Table 1. U&LP effect of prostaglandin E2 (1 and 10 μM) on the baseline tension and on the frequency and amplitude of spontaneous phasic contractions (mean change ± SEM).
Figure 1. Traces showing changes to baseline tension of U&LP in response to PGE2 at concentrations of 1 μM (A) and 10 μM (B) over 15 min. (C) Peak responses after the addition of PGE2 (1 μM, n = 38) and PGE2 (10 μM, n = 42).
Prostaglandin E2 on Detrusor Preparations
In detrusor preparations, PGE2 caused concentration-dependent increases in baseline tension over the increasing concentrations (1–10 μM, Table 2 and Figure 2). Detrusor preparations did not reach a visible peak in response to PGE2 within the experimental timeframe, so each tension recording was completed at set intervals of 10 and 20 min. In response to prostaglandin E2 (1 μM, Table 2 and Figure 2), an increase of 80 ± 13% (n = 38, p < 0.001) was observed 10 min after the addition of the agonist, and in response to prostaglandin E2 (10 μM, Table 2 and Figure 2) an increase of 155 ± 21% (n = 34, p < 0.001) was observed 10 min after the addition of agonist. Twenty minutes after the addition of prostaglandin E2 (1 μM, Table 2), baseline tensions had increased by 107 ± 13% (n = 38, p < 0.001), whereas 20 min after the treatment with prostaglandin E2 (10 μM, Table 2), had increased by 175 ± 21% (n = 34, p < 0.001).
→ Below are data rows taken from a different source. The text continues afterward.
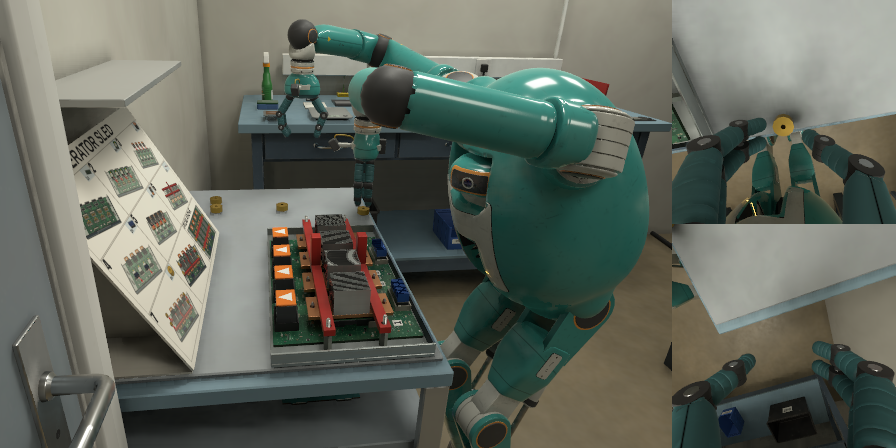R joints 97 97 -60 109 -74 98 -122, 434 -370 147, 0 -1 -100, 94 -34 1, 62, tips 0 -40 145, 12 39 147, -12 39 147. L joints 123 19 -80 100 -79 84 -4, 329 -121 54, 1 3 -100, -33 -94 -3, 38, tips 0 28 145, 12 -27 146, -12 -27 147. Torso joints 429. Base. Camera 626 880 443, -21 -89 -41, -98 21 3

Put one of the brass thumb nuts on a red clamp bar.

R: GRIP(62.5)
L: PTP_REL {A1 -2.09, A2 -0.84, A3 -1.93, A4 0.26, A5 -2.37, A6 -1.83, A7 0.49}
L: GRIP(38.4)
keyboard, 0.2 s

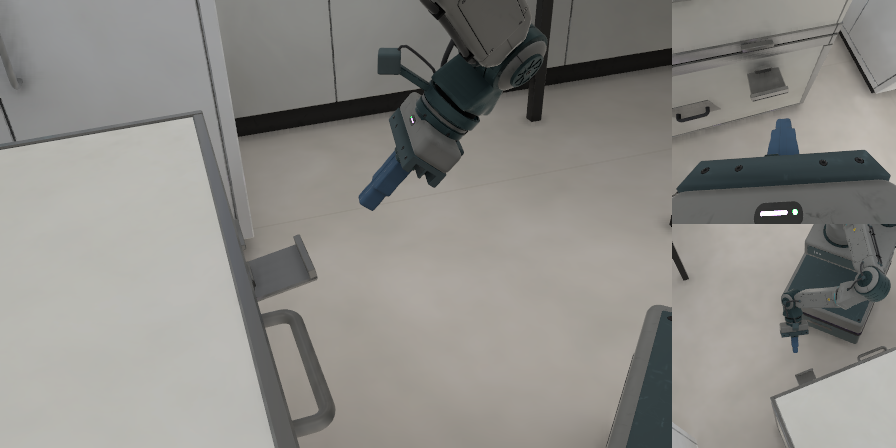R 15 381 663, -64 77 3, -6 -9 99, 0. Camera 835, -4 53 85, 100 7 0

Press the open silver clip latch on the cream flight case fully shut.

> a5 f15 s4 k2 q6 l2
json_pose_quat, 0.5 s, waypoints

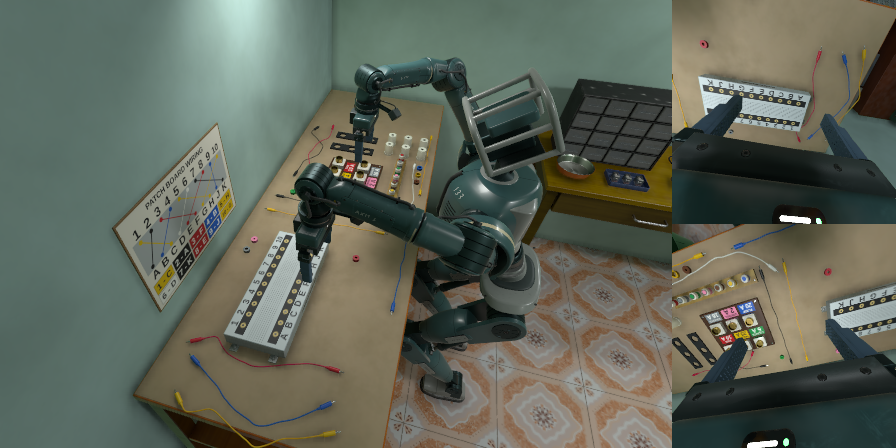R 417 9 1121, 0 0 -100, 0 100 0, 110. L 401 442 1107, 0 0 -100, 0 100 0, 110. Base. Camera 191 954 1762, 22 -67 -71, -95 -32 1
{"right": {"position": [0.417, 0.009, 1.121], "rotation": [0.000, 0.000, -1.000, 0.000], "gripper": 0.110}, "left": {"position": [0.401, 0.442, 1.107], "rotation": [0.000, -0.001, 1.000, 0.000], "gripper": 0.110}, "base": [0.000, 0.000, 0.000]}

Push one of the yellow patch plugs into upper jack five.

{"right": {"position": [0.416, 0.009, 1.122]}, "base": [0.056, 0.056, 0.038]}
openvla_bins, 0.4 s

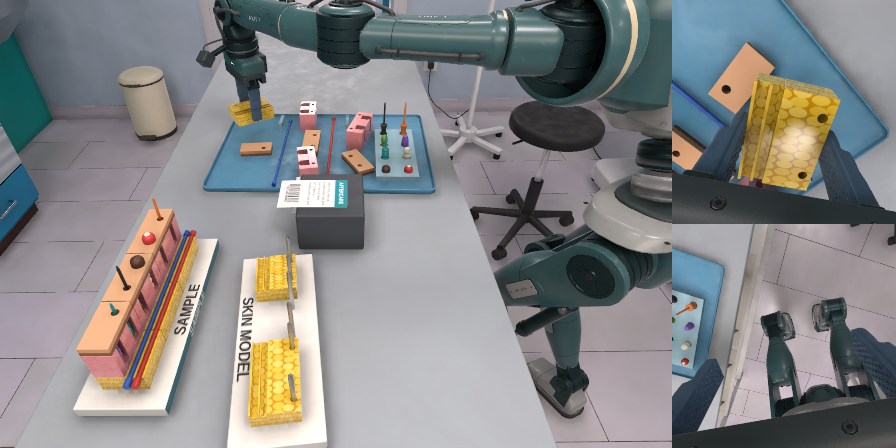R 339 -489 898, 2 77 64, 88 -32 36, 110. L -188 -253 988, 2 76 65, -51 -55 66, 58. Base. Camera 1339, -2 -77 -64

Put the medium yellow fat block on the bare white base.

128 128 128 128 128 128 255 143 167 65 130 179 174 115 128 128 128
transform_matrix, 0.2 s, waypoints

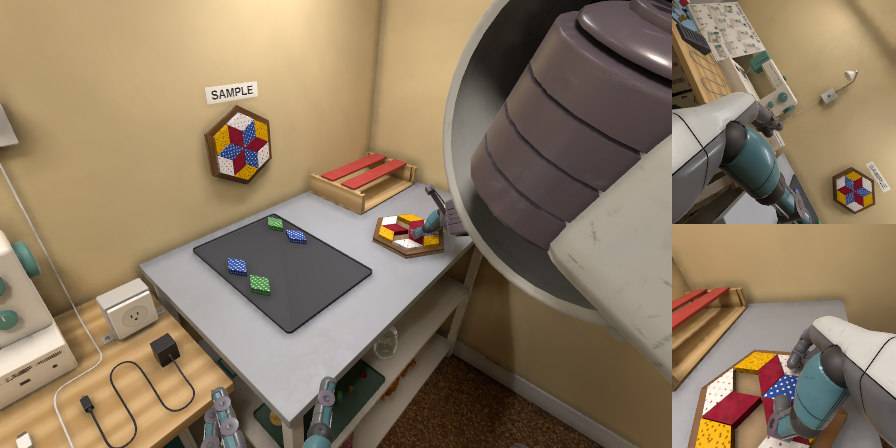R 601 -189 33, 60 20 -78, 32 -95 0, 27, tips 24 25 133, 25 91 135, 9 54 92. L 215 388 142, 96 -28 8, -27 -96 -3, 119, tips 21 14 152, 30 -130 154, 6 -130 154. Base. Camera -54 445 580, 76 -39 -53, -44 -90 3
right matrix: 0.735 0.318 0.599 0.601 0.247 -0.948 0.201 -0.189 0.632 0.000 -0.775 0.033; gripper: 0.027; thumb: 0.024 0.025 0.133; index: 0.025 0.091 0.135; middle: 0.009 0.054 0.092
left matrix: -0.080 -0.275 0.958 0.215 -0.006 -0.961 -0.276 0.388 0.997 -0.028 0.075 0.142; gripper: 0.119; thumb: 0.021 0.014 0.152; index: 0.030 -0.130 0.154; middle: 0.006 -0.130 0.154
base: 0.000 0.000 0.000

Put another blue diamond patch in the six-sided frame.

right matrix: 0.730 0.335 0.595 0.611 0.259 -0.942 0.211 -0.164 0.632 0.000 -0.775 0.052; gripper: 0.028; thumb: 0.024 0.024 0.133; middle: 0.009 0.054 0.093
Table 2. Detrusor effect of prostaglandin E2 (1 and 10 μM) on the baseline tension and on the frequency and amplitude of spontaneous phasic contractions (mean change ± SEM).
Figure 2. Traces showing changes to baseline tension of detrusor smooth muscle in response to PGE2 at concentrations of 1 μM (A) and 10 μM (B) over 15 min. (C) Peak responses after the addition of PGE2 (1 μM, n = 38) and PGE2 (10 μM, n = 34).
Only 21% of all detrusor preparations exhibited spontaneous phasic contractions at baseline and as such, the frequency and amplitude of spontaneous activity was not calculated. Of those that did not exhibit baseline activity, spontaneous phasic contractions were initiated after the addition of PGE2 in 83% of preparations.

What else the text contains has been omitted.